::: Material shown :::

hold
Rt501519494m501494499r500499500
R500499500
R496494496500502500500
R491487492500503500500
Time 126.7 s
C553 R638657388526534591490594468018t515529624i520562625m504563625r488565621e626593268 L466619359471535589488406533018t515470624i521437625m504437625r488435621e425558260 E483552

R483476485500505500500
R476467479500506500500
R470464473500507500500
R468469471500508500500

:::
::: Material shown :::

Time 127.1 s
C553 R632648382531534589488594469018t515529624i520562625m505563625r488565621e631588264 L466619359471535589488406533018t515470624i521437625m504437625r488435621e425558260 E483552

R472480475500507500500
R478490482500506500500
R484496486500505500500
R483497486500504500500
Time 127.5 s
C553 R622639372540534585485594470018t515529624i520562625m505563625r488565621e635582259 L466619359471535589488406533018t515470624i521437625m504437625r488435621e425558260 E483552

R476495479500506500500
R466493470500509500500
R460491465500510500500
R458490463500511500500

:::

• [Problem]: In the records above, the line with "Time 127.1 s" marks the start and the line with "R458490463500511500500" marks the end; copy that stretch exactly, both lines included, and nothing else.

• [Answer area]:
Time 127.1 s
C553 R632648382531534589488594469018t515529624i520562625m505563625r488565621e631588264 L466619359471535589488406533018t515470624i521437625m504437625r488435621e425558260 E483552

R472480475500507500500
R478490482500506500500
R484496486500505500500
R483497486500504500500
Time 127.5 s
C553 R622639372540534585485594470018t515529624i520562625m505563625r488565621e635582259 L466619359471535589488406533018t515470624i521437625m504437625r488435621e425558260 E483552

R476495479500506500500
R466493470500509500500
R460491465500510500500
R458490463500511500500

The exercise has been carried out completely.